What actually happens in the course of treatment?
EMDR is an 8-phase treatment.

Phase 1: I learn about you, your history, assess whether EMDR might be useful to you, identify targets for future work, and talk with you about the pivotal events (both high and low) in your life.

Phase 2: I prepare you and help you stabilize prior to treatment, and point out ways you already have of self soothing, or bring in new ways to do so.

Phase 3: I ask you to identify the particular disturbance, the image you have of it, the negative belief about yourself that is associated with it, the emotions, the physical sensations and the belief you would rather be able to access.

Phase 4: We then move into standardized EMDR procedures to allow the spontaneous insights, thoughts and body sensations to emerge from you. You will access your own adaptive thoughts and associations.

Phase 5: The installation phase allows for an increase in positive associations, and new ways of thinking about the scenario. In phases 4 and 5, I will add “bilateral stimulation,” or BLS which can be accomplished with a light bar, theta-tappers and/or ear-phones. In each device, there is a repetitive left/right/left component that you will see, feel and/or hear. This BLS seems to help people access thoughts, memories, associations that are enormously helpful, illuminating or healing. After a brief interval of BLS I then ask people to associate to the original image and we continue to work with limiting beliefs or cognitive distortions until they dissipate.

Phase 6: Residual physical sensations are identified through a body scan as a way to complete the processing more fully.

Phase 7: Session Closure, usually with a guided imagery or some form of psychological containment.

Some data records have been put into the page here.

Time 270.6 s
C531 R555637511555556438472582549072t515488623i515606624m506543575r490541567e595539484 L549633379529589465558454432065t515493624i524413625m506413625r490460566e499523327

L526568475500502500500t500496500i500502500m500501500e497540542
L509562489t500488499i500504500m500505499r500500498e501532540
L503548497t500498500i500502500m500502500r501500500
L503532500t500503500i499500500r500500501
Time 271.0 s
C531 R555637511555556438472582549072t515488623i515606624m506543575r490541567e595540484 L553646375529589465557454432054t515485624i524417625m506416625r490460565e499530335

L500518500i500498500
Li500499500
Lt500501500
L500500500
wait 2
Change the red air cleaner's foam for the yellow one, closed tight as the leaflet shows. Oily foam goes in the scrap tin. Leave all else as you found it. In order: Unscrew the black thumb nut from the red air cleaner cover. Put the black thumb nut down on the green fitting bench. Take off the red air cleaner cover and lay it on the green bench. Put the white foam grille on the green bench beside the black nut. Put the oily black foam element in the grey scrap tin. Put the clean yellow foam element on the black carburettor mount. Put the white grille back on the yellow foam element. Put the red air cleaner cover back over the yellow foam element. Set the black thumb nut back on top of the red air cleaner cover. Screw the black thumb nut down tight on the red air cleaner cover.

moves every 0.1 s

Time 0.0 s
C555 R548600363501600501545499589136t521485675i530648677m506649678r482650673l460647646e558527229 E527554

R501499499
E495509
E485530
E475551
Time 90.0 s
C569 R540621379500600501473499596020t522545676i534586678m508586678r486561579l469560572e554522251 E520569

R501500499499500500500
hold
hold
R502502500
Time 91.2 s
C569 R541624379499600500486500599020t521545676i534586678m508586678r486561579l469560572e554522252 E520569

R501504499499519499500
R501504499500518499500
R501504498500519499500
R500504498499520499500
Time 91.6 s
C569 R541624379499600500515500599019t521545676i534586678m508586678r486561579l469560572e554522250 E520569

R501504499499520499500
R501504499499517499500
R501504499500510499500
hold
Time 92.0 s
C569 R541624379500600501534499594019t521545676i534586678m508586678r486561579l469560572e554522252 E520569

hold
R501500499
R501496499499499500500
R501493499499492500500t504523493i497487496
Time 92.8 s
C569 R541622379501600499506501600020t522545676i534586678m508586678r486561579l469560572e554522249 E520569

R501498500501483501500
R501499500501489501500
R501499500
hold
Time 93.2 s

Phase 8: We then evaluation whether future treatment is necessary or if symptoms have been eliminated.

 
 

For The Record

Research tells us that the best way to treat trauma is to include both cognition and somatic experience. Somatic therapy involves not only talking about feelings, but examining how you know you’re experiencing feelings. For example, fear may be experienced as ice water in the belly; joy as an expansion in the chest, and so on. I find that EMDR allows me to do meaningful work with a patient in a much shorter span of time than traditional “talk therapy.” After successful EMDR treatment, you will remember the events that traumatized you, but perhaps not as vividly. Successful reprocessing allows you to stop reliving the images, sounds and feelings associated with the trauma, and from that less distressed state, you will be able to respond to triggers with more resilience and presence.